Question

Anna and Bob have identical spaceship 60 m long. The diagram shows Bob’s observations of Anna’s ship, which passes at a speed of $\mathit{c}\mathbf{/}\sqrt{\mathbf{2}}$. Clocks at the back of both ships read 0 just as they pass. Bob is at the center of his ship and at t = 0 on his wrist watch peers at a second clock on Anna’s ship.

(a) What does this clock read?

(b) Later, the back of Anna’s ship passes Bob.
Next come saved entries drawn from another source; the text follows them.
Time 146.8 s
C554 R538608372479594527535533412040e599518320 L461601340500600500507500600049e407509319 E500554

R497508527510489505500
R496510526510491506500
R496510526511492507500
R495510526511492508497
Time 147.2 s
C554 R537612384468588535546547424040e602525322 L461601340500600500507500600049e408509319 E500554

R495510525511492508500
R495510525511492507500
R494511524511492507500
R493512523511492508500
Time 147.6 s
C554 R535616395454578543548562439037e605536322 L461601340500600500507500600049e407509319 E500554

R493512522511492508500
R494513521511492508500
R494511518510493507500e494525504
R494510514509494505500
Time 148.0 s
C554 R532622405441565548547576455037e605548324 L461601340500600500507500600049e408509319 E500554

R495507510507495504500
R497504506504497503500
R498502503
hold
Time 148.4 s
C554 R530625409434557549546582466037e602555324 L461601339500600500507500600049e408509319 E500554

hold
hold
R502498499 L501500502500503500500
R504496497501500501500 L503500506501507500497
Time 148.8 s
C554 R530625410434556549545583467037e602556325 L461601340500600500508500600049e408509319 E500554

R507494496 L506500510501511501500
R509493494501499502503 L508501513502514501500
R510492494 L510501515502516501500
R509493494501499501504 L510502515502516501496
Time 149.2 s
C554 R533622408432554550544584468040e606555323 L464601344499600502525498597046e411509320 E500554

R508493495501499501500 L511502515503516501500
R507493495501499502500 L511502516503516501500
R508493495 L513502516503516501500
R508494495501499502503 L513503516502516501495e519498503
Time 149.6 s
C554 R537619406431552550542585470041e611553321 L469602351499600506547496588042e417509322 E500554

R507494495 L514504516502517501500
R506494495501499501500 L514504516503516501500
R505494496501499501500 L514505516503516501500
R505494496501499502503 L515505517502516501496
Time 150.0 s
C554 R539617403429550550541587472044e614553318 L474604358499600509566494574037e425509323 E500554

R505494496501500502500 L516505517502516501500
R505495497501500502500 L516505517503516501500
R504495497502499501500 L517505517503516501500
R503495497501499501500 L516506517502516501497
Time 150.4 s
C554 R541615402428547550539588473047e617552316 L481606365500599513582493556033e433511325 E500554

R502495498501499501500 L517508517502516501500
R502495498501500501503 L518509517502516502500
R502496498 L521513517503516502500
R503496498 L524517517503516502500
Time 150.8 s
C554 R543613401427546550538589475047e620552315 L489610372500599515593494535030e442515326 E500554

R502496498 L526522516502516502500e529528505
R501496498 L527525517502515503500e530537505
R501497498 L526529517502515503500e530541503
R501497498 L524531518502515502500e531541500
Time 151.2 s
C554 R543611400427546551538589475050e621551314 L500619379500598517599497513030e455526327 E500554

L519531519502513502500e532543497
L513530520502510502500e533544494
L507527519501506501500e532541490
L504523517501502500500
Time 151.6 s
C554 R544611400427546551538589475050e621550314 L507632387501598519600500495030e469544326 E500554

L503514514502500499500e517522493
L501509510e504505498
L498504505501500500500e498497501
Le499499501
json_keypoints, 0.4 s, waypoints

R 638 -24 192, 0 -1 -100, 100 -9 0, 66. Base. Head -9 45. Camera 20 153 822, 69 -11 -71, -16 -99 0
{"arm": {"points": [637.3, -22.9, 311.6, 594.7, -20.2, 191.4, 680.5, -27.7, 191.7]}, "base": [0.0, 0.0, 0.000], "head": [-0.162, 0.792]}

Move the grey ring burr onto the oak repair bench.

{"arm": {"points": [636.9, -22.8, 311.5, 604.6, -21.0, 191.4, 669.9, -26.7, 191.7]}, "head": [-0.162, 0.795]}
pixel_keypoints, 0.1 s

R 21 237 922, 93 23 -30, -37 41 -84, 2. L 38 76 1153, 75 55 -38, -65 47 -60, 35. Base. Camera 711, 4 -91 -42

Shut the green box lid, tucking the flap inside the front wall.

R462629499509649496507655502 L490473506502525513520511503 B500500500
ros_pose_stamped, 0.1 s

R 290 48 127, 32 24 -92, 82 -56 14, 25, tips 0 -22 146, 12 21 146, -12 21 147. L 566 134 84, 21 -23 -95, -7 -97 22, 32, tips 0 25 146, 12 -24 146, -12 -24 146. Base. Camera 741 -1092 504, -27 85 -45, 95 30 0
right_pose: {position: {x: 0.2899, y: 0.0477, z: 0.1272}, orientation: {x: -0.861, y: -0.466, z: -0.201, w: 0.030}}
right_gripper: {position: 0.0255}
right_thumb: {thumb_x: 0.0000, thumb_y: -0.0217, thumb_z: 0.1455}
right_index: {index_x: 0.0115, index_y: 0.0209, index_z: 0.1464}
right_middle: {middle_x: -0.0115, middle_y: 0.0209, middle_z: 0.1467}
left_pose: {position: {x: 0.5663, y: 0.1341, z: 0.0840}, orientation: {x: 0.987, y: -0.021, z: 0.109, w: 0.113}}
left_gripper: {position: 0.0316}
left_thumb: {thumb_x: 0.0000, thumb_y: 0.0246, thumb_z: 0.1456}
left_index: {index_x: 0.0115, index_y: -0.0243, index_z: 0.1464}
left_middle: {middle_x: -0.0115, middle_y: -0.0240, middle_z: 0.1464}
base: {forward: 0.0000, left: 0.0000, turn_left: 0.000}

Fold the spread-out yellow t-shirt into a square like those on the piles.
At what time does this occur according to Bob?

(c) What will observers in Bob’s frame see on Anna’s two clocks at this time?

(d) Identify two events that show time dilation and two that show length contraction according to Anna.

Short answer

(a) The value of Anna’s clock read at time t, = -100ns.

(b) The value of Bob time occurs later, the back of Anna’s ship passes is t= 141 ns.

(c) The value of position of two clocks according to Bob’s to get the readings on Anna’s frame is $t{\text{'}}_1\approx 100\mathrm{ns}\mathrm{and}\mathrm{t}{\text{'}}_2=0$.

(d) It confirms that the events have been time dilated and length contracted from Anna's perspective by using the correct time and length, together with the length contraction and time dilation formulae.

Step-by-step solution

Write the given data from the question.

Consider the Anna and Bob have identical spaceship 60 m long.

Consider a speed of ships passes at $c/\sqrt{2}$.

Consider a time of ship reads at at t = 0 .

Determine the formula of Anna’s clock read at time, Bob time occurs later, the back of Anna’s ship passes and position of two clocks according to Bob’s to get the readings on Anna’s frame.

Write the formula of Anna’s clock read at time.

$\mathit{t}\mathbf{\text{'}}\mathbf{=}{\mathit{\gamma }}_{\mathbf{v}}\left(t-\frac{vx}{c^2}\right)$ …… (1)

Here, ${\mathit{\gamma }}_{\mathbf{v}}$ is relativistic velocity transformation, t is time taken by ship, v is speed of ship, v is Bob’s position and c speed of light.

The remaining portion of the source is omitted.